Personal Engagement is the sustained connection a person has to the world within themselves.
—Adam F. C. Fletcher
I’ve written pretty extensively here about the ways we’re engaged, what we’re engaged in, and how we engage throughout our lives. I define engagement as any sustainable connection in our lives, within or around us.
Today I’m going to write about the roots of engagement, or why we become engaged. Talking recently with a colleague, she asked what to do about the weak spots in our engagements. I explained that there really are no “weak” spots in engagement. I mean, really, when there’s something that I want to be sustainably, richly engaged in, I do that. That is the same with everyone, whether or not we’re conscious of that.
We don’t often think about what we’re engaging in before or while we’re engaged in it. Instead, its often in reflection that we look back and make the connection – “Hey, I was engaged in that!”
“Don’t believe what your eyes are telling you. All they show is limitation. Look with your understanding. Find out what you already know and you will see the way to fly.”
—Richard Bach, Jonathan Livingston Seagull
Sinking Deep In

I am discovering that engagement largely happens with those things that are deep enough to sink into, as opposed to the immediate choices we simply choose in the moment. If I can choose in an instant, I may not be truly capable of engaging in it.
If the same is true for you, you may not be capable of engaging in sudden things, like a fast food meal, a grocery store aisle conversation, or singing a song around the campfire, especially if those are spur of the moment choices that mean little and have little impact on your longer life. If, however, you feel deeply about those things, consider them with meaning and purpose, and connect them to your longer arch of life, happiness, and purpose, then you may be able to engage in them.

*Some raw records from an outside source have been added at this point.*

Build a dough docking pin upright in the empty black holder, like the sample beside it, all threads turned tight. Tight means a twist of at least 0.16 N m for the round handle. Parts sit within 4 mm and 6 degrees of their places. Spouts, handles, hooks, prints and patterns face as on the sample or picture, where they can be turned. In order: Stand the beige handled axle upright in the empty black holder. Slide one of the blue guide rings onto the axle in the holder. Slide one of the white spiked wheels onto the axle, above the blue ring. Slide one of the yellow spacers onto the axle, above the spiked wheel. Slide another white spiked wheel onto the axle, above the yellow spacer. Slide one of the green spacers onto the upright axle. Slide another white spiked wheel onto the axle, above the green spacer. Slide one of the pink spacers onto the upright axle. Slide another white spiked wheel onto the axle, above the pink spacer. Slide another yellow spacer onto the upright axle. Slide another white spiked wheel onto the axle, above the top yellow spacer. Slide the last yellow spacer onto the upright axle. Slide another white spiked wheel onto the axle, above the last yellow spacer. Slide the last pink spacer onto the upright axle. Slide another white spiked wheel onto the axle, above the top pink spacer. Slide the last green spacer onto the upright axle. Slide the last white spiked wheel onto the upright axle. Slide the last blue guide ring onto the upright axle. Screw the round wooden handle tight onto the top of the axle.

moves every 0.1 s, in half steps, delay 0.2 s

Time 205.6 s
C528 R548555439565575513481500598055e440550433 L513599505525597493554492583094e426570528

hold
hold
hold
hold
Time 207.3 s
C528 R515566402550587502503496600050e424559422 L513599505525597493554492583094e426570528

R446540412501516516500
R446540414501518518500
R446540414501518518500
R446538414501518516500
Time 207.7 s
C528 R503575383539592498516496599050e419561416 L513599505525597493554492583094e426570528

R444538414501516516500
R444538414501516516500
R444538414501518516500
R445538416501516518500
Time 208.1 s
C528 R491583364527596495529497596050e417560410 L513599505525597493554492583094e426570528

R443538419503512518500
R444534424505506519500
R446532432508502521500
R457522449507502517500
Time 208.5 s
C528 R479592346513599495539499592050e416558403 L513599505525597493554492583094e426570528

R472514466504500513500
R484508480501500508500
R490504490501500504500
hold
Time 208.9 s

Ultimately, this is the tie-around with the rest of our lives: When we learn to think about it, we often expect ourselves to engage in an instant, in every moment of activity we experience. Understanding what we do with this post though, maybe we should reconsider this: Instead of making every moment engaging, we should allow ourselves to simply live in them. Along then way, we can strive to establish deeper, richer connections through learning, living, loving, and growing, and ultimately can eschew momentary blips of connectivity in order to foster lifelong engagement within ourselves and throughout the world around us.
3 Reasons to Engage in Anything

- Hope. When Dr. King’s team stood in circle to reflect and pray after their civil rights activism, every they’d finish with by stacking their hands in the middle of the circle, and they’d chant “Keep Hope ALIVE!” It was a not-so-subtle reminder that hopefulness is driven by engagement.
- Truth. At the heart of all our commitments, possibilities, actions and abilities is engagement. Since engagement is the sustained connection we experience to the worlds within and around ourselves, its the truth at the core of our realities. If we stopped engaging in the world around us and within us, we’d cease to exist!
- Justice. Engagement is the ultimate form of justice, whether we’re engaging in ourselves or in the world around us. It is justice because, ultimately, we are the only people in charge of our engagement. We are the controllers of the deepest parts of our engagements who nobody, anywhere can harm or take away from. Engagement brings justice because it allows us to connect most deeply, truly, hopefully and sustainably.
Learning to release the tension, pressure, or stress of the daily choices we make might help us hold the engagements we do have in longer, wider, and deeper ways more clearly within our hearts and minds and throughout our lives. Maybe.
Great post. I am still interesting in more of the why…why do people engage, why should they, what benefit does it provide for them, the community, the world when they do engage?